The website BahasaKita.com, translating to ‘our language’, is managed by Wieke Gur, an Indonesian citizen currently residing in Perth, Australia. Coinciding with the establishment of Indonesian Online, Wieke launched bahasakita.com, marking the beginning of a close and collaborative partnership between Indonesian Online and BahasaKita.
The website boasts a comprehensive section on grammar explanations, with a noteworthy highlight being the extensive coverage of colloquial Indonesian by Dr. Tim Hassell, a Senior Lecturer in Indonesian (Associate Professor in US terminology) at the Australian National University. Additionally, Dr. Joseph Lovestrand, a linguist, has also contributed a series of articles on various aspects of the Indonesian language.
The authors of “The Indonesian Way”, George Quinn and Uli Kozok, also contributed a substantial amount of articles on different facets of Indonesian language and culture.
Despite being academic in nature, these articles are written in accessible English, making them easily understandable even for non-specialists.
Indonesian language reading and listening texts
A prominent feature of BahasaKita.com is its extensive collection of readings in Indonesian, primarily tailored for beginners and intermediate learners. Carefully selected for manageable length, each reading, while lacking interactive exercises or vocabulary lists, is complemented by an audio recording.
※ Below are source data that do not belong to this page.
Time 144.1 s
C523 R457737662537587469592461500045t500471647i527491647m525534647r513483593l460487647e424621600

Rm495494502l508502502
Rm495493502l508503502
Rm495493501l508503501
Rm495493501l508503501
The range of subjects covered in the readings is extensive, ensuring that everyone can discover a reading that suits their preferences. The website also offers an in-depth section on correct Indonesian spelling and punctuation usage, also presented in Indonesian.
Indonesian Language Quizzes
While the readings themselves lack interactive exercises, BahasaKita compensates with over 100 quizzes resembling interactive exercises. However, it’s worth noting that these quizzes are not fully interactive. For instance, a quiz on reduplication in Indonesian presents words like gula and gula-gula, accepting ‘sugar’’ as the correct translation for gula but not allowing ‘sweets’ or ‘candy’ for gula-gula. This lack of flexibility is compounded by the absence of a button to reveal the “correct” answer. Another problematic example is the quiz’s assertion that pura-pura is the reduplication of pura ‘temple’, which is inaccurate.
Despite areas for improvement, over the years, BahasaKita has evolved into an outstanding resource for enthusiasts and learners of the Indonesian language. We highly recommend BahasaKita.com to anyone who is either a learner or a lover, or both, of the Indonesian language.